In an interesting paper evaluating the bending forces present in the metatarsal shafts during the propulsive period, Ferris, et al. (10), embedded strain gauges in the metatarsal shafts of cadaveric feet and evaluated bending forces present during simulated propulsion as the long digital flexor muscles were either tractioned or relaxed with pneumatic actuators (Figure 4). Using this elaborate technique, the researchers determined that when the digital flexor muscles were relaxed, significant bending strains were present in the metatarsal shafts, which in real life would have created a bending force capable of fracturing bone. When the muscles were tractioned, they created a powerful compressive force along the plantar metatarsal shafts that greatly reduced bending strains. The authors speculate that strengthening the digital flexors “may play a role in the prevention of metatarsal stress fractures.” I’ve used the exercise illustrated in Figure 5 to treat recurrent metatarsal stress fractures with excellent results.
While most clinicians believe stress fractures result from a defect in the inherent strength of the bone itself, a common, yet frequently overlooked cause of stress fracture is the inability of the muscular stabilizing system to lessen bony vibration and prevent bending in an otherwise healthy bone. In many cases, the addition of a few simple strengthening exercises may accelerate recovery and lessen the potential for reinjury.
References:
- Bennell K, Malcolm S, Thomas S, et al. The incidence and distribution of stress fractures in competitive track and field athletes. A twelve-month prospective study. Am J Sports Med, 1996;24:211-217.

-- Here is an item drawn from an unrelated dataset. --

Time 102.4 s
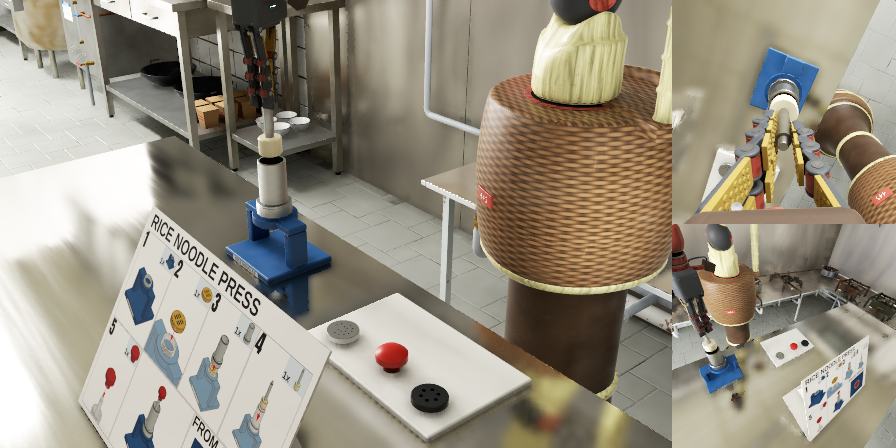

- Crowell H, Milner C, Hamill J, Davis I. Reducing impact loading during running with the use of real-time visual feedback. J Orthop Sports Phys Ther, 2010;40:206
- Matheson GO, Clement DB, McKenzie DC. Stress fractures in athletes. A study of 320 cases. Am J Sports Med, 1987;15:46-58.
- Mann R. Biomechanics of Running, In: Mack (ed). Symposium of the Foot and Leg in Running Sports. St. Louis: CV Mosby, 1982;1-29.

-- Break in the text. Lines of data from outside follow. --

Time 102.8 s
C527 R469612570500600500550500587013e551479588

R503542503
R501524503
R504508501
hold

- Burne S, Khan K, Boudville P, et al. Risk factors associated with exertional medial tibial pain: a 12-month prospective clinical study. Br J Sports Med, 2004;38:441-445.

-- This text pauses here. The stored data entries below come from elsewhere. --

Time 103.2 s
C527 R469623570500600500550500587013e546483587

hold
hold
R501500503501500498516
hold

- Wakeling J, Nigg B. Modifications of soft tissue vibrations in the leg by muscular activity. J Appl Physiol, 2001;90:412-420.
- Wakeling J, Liphardt A, Nigg B. Muscle activity reduces soft-tissue resonance at heel-strike during walking. J Biomech, 2003;36:1761-1769.
- Falvey E, Clark R, Franklyn-Miller A, et al. Iliotibial band syndrome: an examination of the evidence behind a number of treatment options. Scand J Med Sports, 2010;20:580-587.
- Chang A, Hayes K, et al. Hip abduction moments and protection against medial tibiofemoral osteoarthritis progression. Arth Rheum, 2005;52:3515-3519.
- Ferris L, Sharkey N, Smith T, et al. Influence of extrinsic plantar flexors on forefoot loading during heel rise. Foot Ankle, 1995;16:464-473.